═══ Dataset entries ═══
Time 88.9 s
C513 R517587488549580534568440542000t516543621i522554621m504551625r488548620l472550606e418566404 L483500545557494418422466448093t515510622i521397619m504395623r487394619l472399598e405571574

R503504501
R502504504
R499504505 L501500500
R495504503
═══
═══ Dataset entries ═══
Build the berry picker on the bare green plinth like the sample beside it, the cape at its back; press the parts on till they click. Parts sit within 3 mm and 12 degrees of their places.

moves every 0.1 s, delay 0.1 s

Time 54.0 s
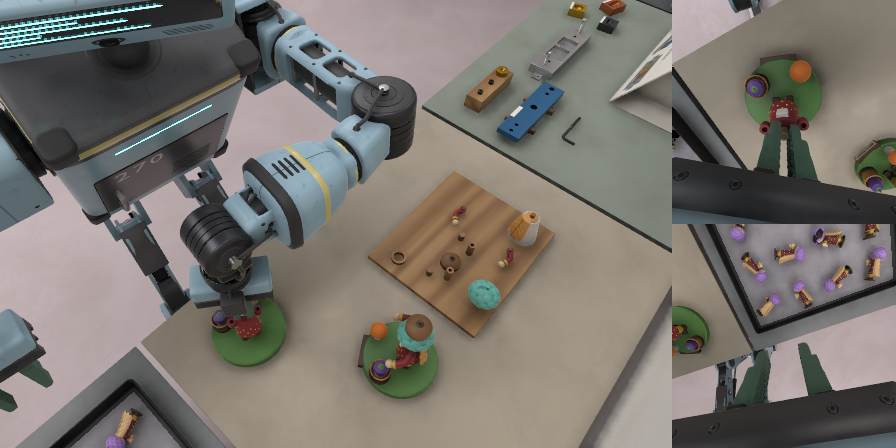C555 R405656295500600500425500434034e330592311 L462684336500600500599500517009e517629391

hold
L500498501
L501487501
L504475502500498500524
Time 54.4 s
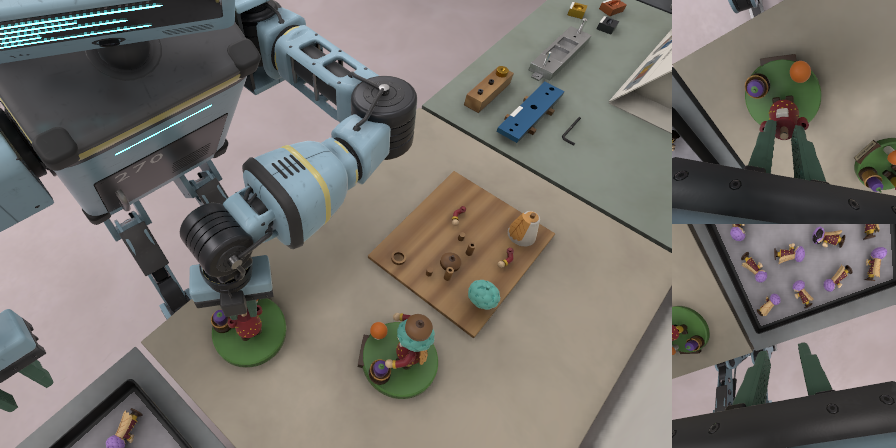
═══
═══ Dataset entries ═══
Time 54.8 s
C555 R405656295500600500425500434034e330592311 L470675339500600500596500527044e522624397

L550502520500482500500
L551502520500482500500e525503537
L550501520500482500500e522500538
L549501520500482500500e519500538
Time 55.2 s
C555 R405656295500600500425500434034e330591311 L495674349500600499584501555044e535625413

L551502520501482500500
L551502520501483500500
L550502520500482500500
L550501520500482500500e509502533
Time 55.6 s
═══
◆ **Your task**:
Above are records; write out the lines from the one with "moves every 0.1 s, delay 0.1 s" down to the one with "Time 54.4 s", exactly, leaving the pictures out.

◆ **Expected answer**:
moves every 0.1 s, delay 0.1 s

Time 54.0 s
C555 R405656295500600500425500434034e330592311 L462684336500600500599500517009e517629391

hold
L500498501
L501487501
L504475502500498500524
Time 54.4 s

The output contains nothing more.